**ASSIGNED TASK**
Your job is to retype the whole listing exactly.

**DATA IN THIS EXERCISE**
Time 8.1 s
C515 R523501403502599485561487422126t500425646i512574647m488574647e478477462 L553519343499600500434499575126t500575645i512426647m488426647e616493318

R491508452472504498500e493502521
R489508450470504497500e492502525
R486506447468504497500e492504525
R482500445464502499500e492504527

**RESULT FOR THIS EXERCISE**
Time 8.1 s
C515 R523501403502599485561487422126t500425646i512574647m488574647e478477462 L553519343499600500434499575126t500575645i512426647m488426647e616493318

R491508452472504498500e493502521
R489508450470504497500e492502525
R486506447468504497500e492504525
R482500445464502499500e492504527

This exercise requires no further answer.